Однажды у винер-нойштадтского букиниста я обнаружил "Всемирную историю" Роттека. Несмотря на то, что в школе я всегда получал по истории хорошие отметки, она оставалась для моей души чем-то внешним. Теперь же я прочувствовал ее внутренне. Меня пленило то, с каким пылом Роттек схватывает и описывает исторические события. Односторонности его понимания истории я еще не замечал. Через него же я пришел к двум другим историкам, которые произвели на меня глубочайшее впечатление благодаря своему стилю и историческому взгляду на жизнь: к Иоганну фон Мюллеру и Тациту. После этого мне было весьма трудно приспособиться к школьному преподаванию истории и литературы. И я пытался оживить это обучение с помощью тех знаний, которые усваивал вне школы. Подобным образом проводил я дни в трех старших классах (всего их было семь) реального училища.
С пятнадцати лет я начал давать вспомогательные уроки[16] ученикам моего и младшего возраста. Учителя охотно содействовали мне в этом, поскольку я считался "хорошим учеником". Мне же тем самым представлялась возможность хоть немного сократить расходы моих родителей, которым приходилось оплачивать мое образование из своих скудных доходов.

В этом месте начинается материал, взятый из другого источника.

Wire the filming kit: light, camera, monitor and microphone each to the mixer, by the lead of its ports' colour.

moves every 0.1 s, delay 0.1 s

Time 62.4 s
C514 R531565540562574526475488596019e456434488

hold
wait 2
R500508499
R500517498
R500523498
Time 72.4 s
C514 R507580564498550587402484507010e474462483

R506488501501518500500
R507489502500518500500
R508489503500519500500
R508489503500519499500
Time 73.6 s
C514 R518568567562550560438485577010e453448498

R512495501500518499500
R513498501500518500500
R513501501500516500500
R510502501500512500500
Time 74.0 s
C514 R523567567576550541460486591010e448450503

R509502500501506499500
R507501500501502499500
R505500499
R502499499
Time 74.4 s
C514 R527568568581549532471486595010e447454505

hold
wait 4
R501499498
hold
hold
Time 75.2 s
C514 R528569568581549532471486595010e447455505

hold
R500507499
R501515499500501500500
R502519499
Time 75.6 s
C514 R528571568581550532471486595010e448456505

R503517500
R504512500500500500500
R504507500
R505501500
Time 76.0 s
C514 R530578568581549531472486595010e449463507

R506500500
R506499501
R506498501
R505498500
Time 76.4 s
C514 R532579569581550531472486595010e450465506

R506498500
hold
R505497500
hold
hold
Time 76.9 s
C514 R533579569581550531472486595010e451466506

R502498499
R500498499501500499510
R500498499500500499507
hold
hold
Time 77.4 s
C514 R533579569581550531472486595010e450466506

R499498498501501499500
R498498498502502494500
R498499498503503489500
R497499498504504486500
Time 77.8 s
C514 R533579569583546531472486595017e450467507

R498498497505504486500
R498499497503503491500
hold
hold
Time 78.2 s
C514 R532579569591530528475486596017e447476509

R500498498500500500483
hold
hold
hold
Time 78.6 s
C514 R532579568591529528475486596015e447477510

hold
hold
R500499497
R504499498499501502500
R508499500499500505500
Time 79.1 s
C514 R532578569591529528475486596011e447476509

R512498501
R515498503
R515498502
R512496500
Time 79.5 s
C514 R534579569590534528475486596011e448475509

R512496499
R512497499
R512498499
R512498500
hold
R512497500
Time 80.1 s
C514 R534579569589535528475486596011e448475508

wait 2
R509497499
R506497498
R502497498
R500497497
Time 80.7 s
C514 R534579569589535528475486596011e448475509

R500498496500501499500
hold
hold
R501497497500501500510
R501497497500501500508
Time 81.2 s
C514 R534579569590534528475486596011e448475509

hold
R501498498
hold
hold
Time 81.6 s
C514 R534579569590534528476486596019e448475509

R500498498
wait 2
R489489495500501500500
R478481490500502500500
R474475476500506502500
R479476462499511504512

Этим урокам я обязан очень многим. Излагая другим уже пройденный мной учебный материал, я как бы вновь пробуждался для него, потому что те знания, которые давала мне школа, я воспринимал как в каком-то летаргическом сне. Бодрствовал я лишь тогда, когда достигал чего-то самостоятельно или же получал это от какого-нибудь духовного благодетеля, например, винерной-штадтского врача. Воспринятое мной во вполне сознательном душевном состоянии значительно отличалось от того, что, подобно образам сна, проходило мимо меня на школьных занятиях. Усвоению воспринятого мной в по-лубодрственном состоянии весьма благоприятствовало то обстоятельство, что на этих вспомогательных уроках я вынужден был оживлять свои познания.
С другой стороны, благодаря этим урокам мне пришлось с самого раннего возраста практически заниматься наукой о душе, познавая все трудности человеческого душевного развития на примере моих учеников.
Для учеников моего класса, которых я репетировал, в первую очередь я писал сочинения по немецкому языку. Поскольку каждое такое сочинение я должен был писать и для самого себя, мне приходилось для каждой заданной нам темы находить различные формы разработки. Это часто ставило меня в затруднительное положение. Ведь свое собственное сочинение я писал уже тогда, когда все лучшие мысли были отданы другим.
С учителем, преподававшим немецкий язык и литературу в трех старших классах[17], у меня сложились довольно натянутые отношения. Среди учеников он слыл за "самого умного профессора" и за самого строгого. Сочинения мои были всегда чрезвычайно длинны, потому что более короткие я диктовал своим ученикам. Учителю приходилось тратить много времени на их чтение. На прощальном вечере после выпускных экзаменов, впервые "приятно" общаясь со своими учениками, он сказал, что очень сердился на меня за длинные сочинения.